Notre position est claire : nous sommes abolitionnistes. Nous avons soutenu d’ailleurs la tenue au Maroc de l’assemblée générale de la Coalition internationale contre la peine de mort, où j’ai clairement exposé cette position. Et le CNDH soutient, même financièrement, la Coalition marocaine pour l’abolition de la peine de mort. Mais, hier comme aujourd’hui, il y a un gouvernement et il y a un Parlement, c’est à eux que revient la dernière décision. Il y a un mois, comme geste de notre part, nous avons rendu visite aux prisonniers de la prison centrale de Kénitra où quelque 132 condamnés à mort croupissent encore, dans l’attente de l’exécution de leur châtiment, ce qui heureusement ne s’est pas fait. Cela dit, le Maroc est un pays abolitionniste de fait, mais il faut encore aller de l’avant pour qu’il devienne abolitionniste de jure. C’est normal et c’est compréhensible qu’il y ait des résistances et une polémique sur cette question, c’est le cas dans toutes les sociétés humaines, islam ou pas. C’est une question sur laquelle il faut se pencher et discuter sereinement. Une chose est sûre : abolir ou maintenir la peine de mort n’a aucun effet sur le taux de criminalité. Une seule erreur judiciaire est suffisante pour l’abolir.

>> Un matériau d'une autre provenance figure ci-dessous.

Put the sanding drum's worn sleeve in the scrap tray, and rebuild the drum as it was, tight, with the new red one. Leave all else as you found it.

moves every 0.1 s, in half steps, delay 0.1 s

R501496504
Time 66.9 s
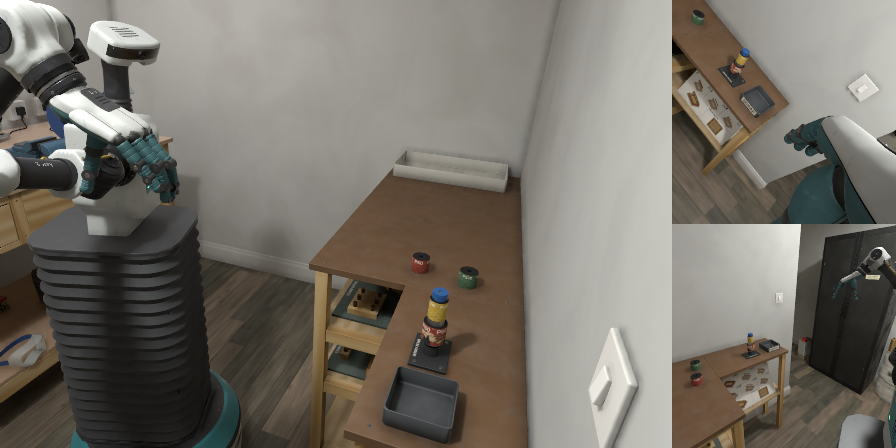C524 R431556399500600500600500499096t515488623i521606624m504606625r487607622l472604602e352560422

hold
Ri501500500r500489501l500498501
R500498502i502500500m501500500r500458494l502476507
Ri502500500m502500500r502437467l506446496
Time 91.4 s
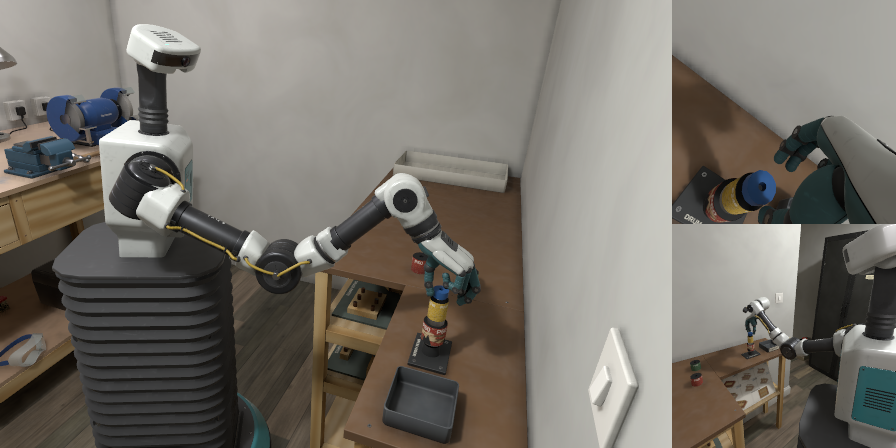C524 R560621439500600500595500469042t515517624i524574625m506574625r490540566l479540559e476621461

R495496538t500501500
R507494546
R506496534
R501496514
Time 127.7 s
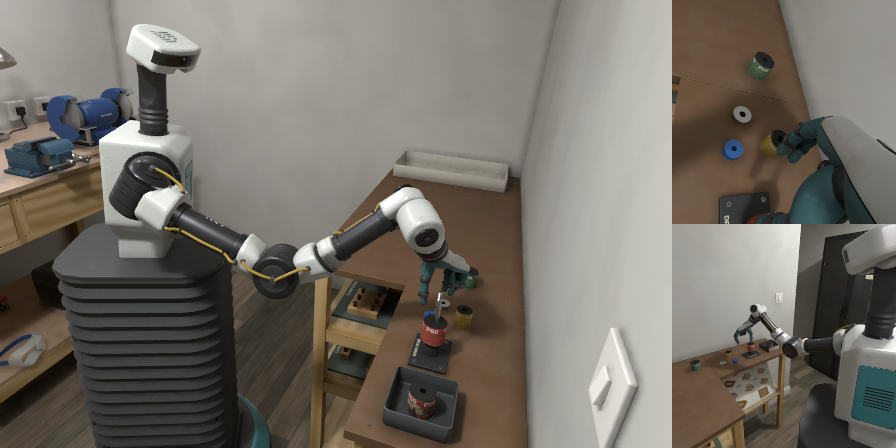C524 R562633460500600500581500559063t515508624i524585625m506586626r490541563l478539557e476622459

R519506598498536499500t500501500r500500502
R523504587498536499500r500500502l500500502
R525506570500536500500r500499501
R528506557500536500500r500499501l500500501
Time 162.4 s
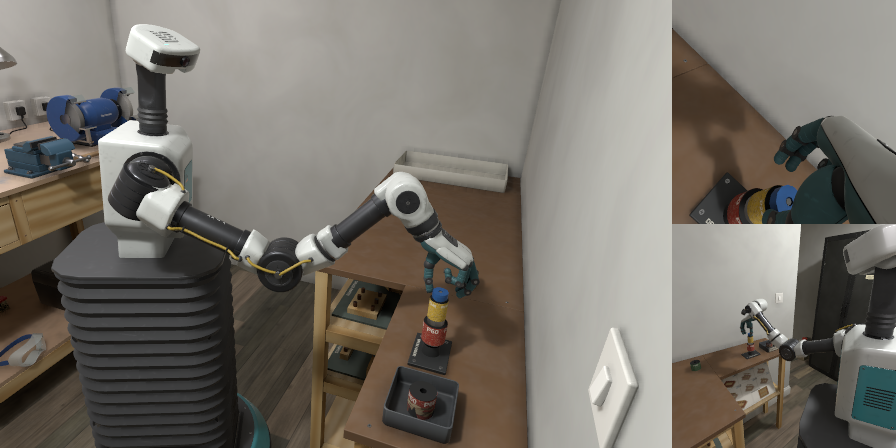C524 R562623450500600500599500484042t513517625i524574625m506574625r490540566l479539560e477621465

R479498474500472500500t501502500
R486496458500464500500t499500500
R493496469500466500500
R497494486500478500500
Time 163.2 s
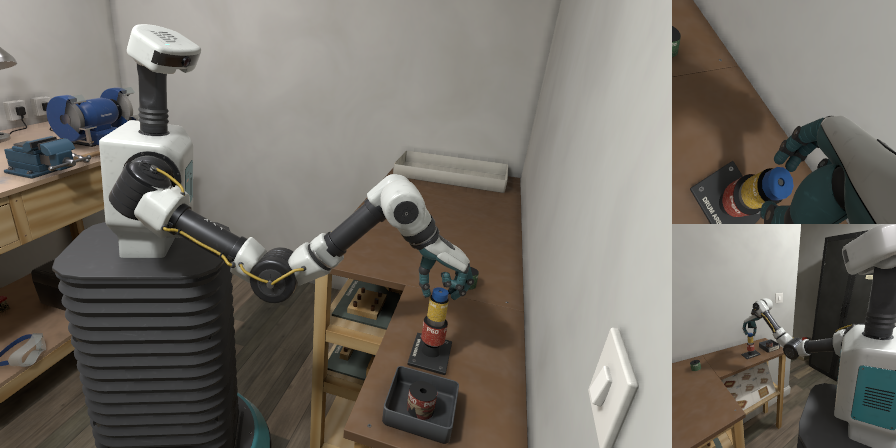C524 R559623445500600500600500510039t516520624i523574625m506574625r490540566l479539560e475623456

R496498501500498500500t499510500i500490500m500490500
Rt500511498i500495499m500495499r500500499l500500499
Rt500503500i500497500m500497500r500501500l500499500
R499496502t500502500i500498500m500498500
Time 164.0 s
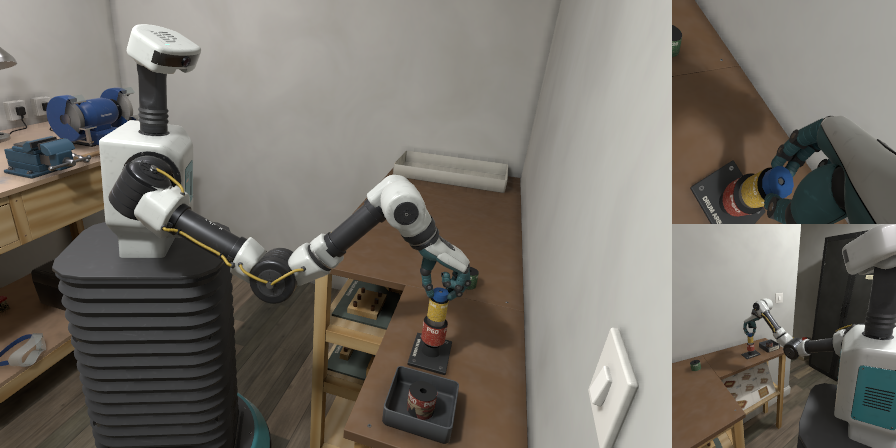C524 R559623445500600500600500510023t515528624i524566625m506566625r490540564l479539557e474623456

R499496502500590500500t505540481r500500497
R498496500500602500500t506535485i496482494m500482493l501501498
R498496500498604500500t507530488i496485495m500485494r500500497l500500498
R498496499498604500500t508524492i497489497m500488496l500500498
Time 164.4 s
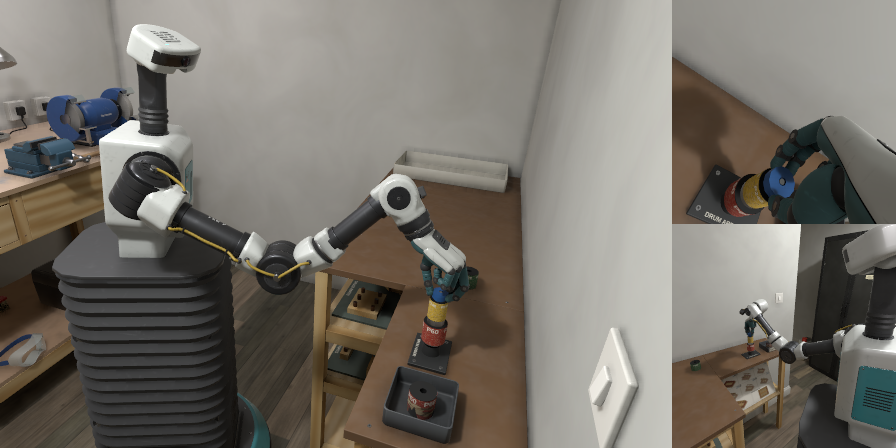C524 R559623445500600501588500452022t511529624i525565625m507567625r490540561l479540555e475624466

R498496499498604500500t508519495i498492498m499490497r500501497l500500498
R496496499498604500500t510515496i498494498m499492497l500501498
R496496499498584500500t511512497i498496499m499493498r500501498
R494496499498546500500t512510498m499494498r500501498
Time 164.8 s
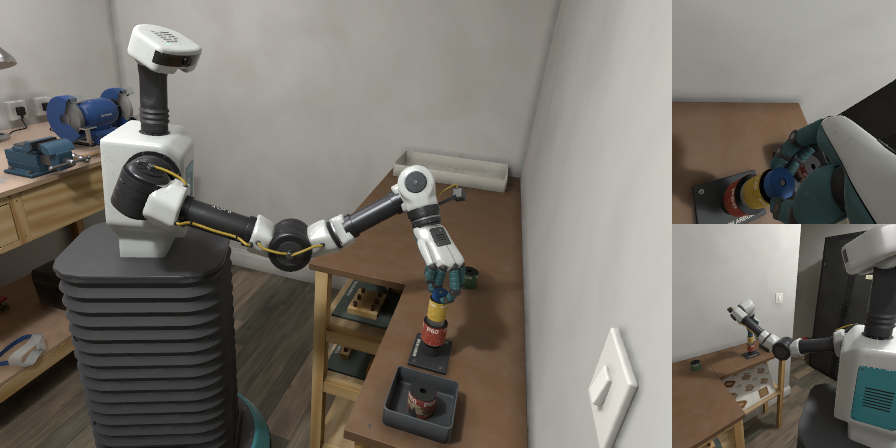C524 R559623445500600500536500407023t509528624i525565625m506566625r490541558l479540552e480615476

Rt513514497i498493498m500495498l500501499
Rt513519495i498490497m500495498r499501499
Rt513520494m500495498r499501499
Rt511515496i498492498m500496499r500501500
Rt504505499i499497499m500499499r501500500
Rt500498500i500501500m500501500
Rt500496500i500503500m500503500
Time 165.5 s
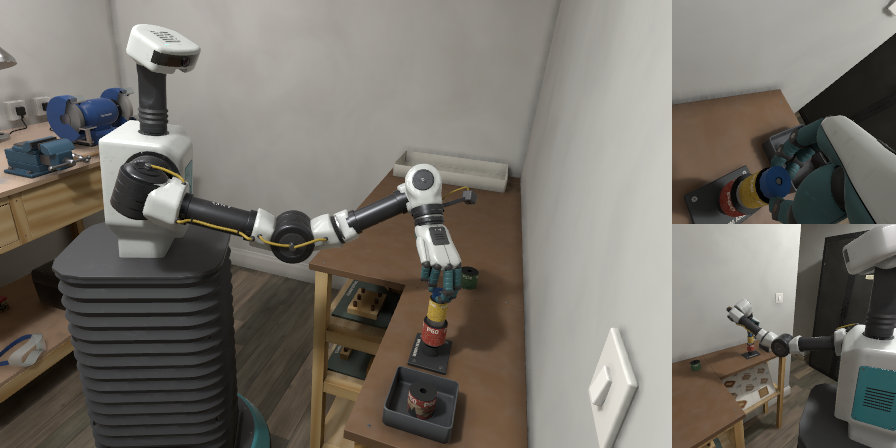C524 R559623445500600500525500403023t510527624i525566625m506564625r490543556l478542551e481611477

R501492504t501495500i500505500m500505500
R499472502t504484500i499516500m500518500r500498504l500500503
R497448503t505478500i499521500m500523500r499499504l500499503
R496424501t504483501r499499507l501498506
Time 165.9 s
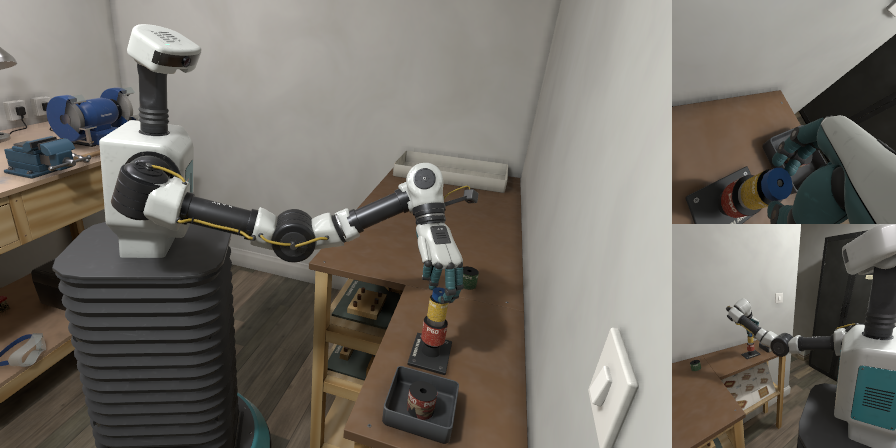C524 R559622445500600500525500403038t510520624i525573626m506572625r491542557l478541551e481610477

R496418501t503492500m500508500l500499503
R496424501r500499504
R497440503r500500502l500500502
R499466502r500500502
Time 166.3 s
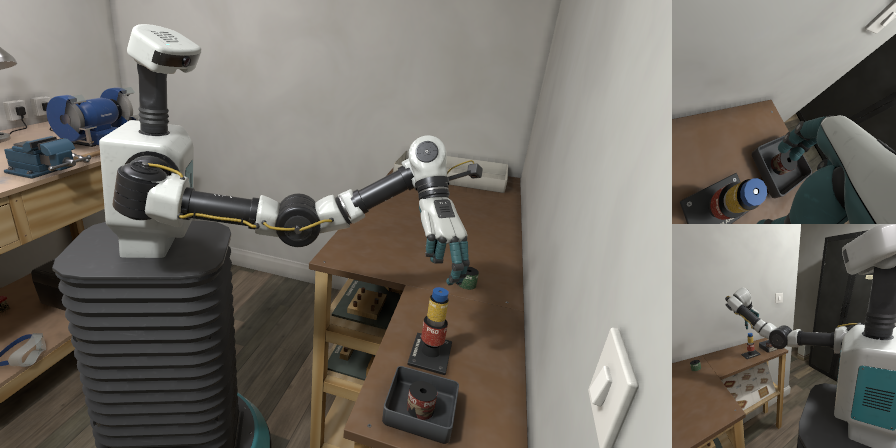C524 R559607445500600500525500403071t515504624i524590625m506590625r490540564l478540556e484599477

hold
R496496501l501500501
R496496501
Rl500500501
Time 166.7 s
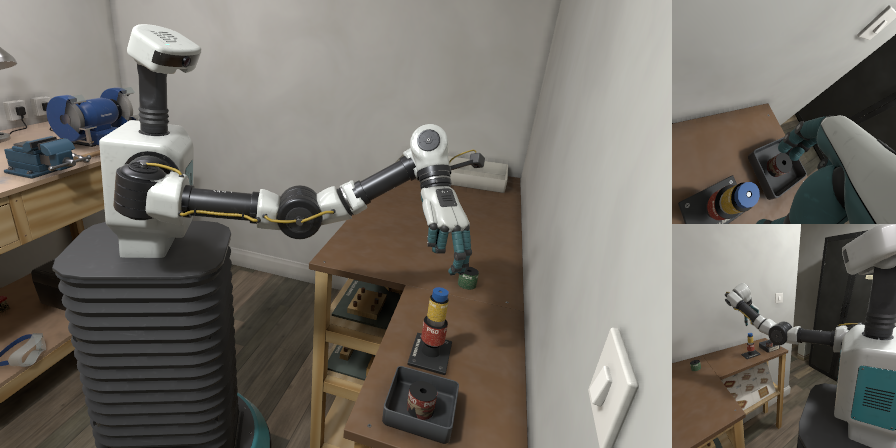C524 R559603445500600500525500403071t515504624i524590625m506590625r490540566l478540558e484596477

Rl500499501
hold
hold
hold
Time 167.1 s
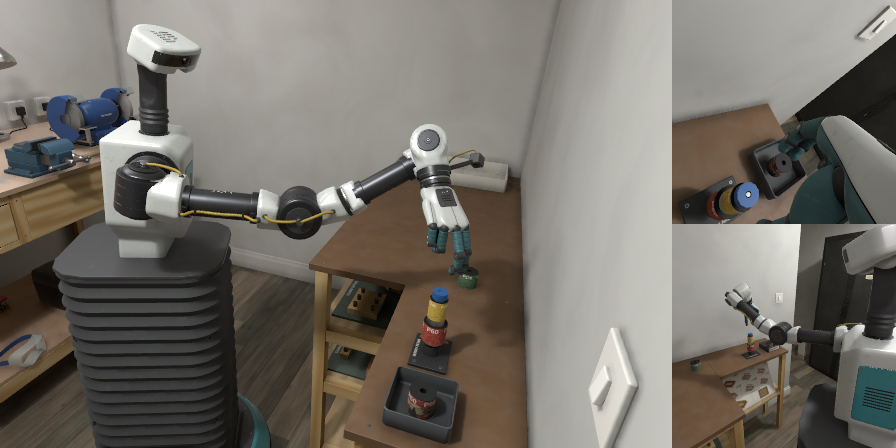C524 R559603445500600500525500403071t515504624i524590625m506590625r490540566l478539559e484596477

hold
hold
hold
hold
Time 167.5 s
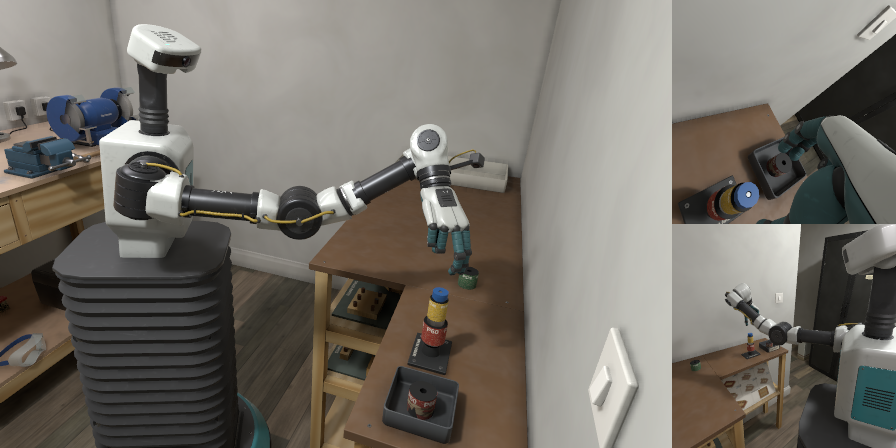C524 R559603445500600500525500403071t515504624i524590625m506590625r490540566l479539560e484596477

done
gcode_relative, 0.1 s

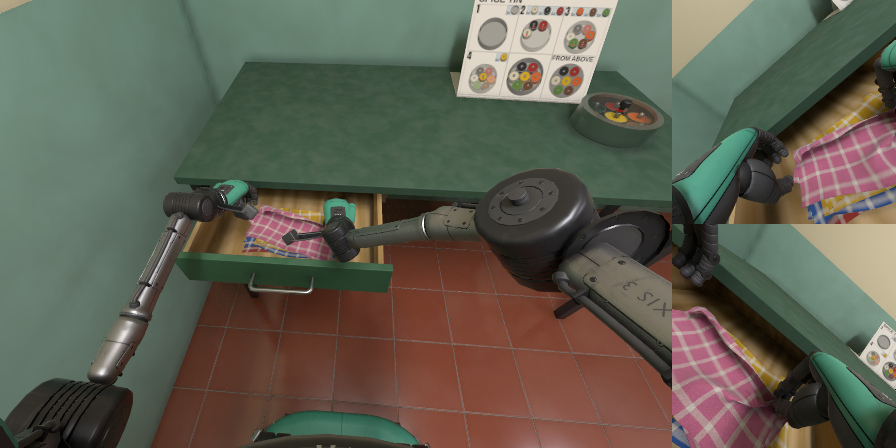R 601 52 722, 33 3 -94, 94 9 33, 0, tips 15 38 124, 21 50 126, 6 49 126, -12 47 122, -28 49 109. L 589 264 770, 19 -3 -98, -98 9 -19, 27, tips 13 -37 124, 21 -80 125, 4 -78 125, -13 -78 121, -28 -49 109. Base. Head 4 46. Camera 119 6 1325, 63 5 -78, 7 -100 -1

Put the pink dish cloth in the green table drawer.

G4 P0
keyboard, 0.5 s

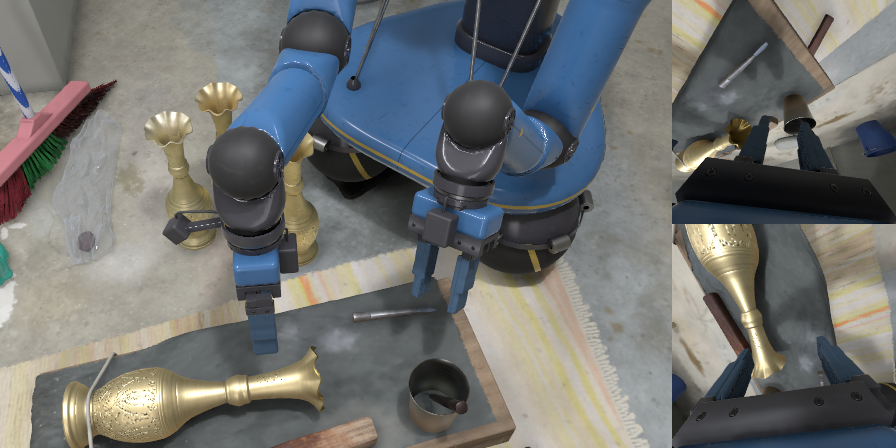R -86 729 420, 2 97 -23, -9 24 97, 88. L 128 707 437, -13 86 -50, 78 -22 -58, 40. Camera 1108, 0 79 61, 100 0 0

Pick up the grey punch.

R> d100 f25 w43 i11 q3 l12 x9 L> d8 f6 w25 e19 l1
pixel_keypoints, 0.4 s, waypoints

Un autre argument : la société n’a pas à se rabaisser pour ôter la vie aux gens qui ont commis des actes, aussi abjects soient-ils.

N’avez-vous pas peur que les libertés individuelles acquises par les Marocains soient menacées par un gouvernement dirigé actuellement par le PJD ?

Sérieusement, ce n’est pas mon sentiment. Les résultats des urnes doivent être respectés, j’ai défendu cela dans tous les pays du Maghreb, et ce, depuis les années 80. Un parti à référence islamique a le droit aussi de participer au jeu démocratique et à gouverner s’il remporte les élections. Et, aujourd’hui, au Maroc, personne ne conteste que ces élections aient reflété la volonté populaire. Cela dit, je n’ai aucun indicateur qui me fait penser que le prochain gouvernement menacera une quelconque liberté. Néanmoins, quelques questions demandent un débat serein dans notre société : la peine de mort ; la liberté de conscience, qui était dans le draft de la Constitution mais qui a été enlevée. Et l’égalité homme/femme : je parle de la levée des réserves du Maroc sur toutes les discriminations à l’égard de la femme stipulée par la convention internationale. Je signale que ce sont les trois questions qui ont créé le plus de polémique dans toutes les sociétés. Elles ont divisé la France en deux durant plusieurs siècles. Car ce sont des questions qui engagent l’avenir d’une nation et d’un peuple, et il faut simplement trouver les moyens d’en parler sereinement, sans faux arguments.

Justement, comment le CNDH va-t-il y contribuer ?

Il contribuera avec les autres acteurs pour qu’il y ait, sur ces questions, un débat serein, dans le respect de tous les points de vue, avec une capacité d’écoute mutuelle. On ne tranche pas ces questions par une simple décision, de quelque organe de l’Etat qu’elle émane.
Cela dit, il y a un texte constitutionnel que les Marocains ont voté et qui a apporté des avancées réelles en matière des droits de l’homme : Un tiers des articles leur sont consacrés, et le CNDH a à participer à leur mise en œuvre, par le biais des lois organiques que le Parlement votera. Sincèrement, je n’ai pas peur que les Marocains perdent leurs droits avec ce gouvernement, au contraire. Seulement il faut associer le maximum d’acteurs (société civile, CNDH, experts nationaux, acteurs politiques, expérience internationale) à l’élaboration de ces lois organiques avant leur vote par le Parlement.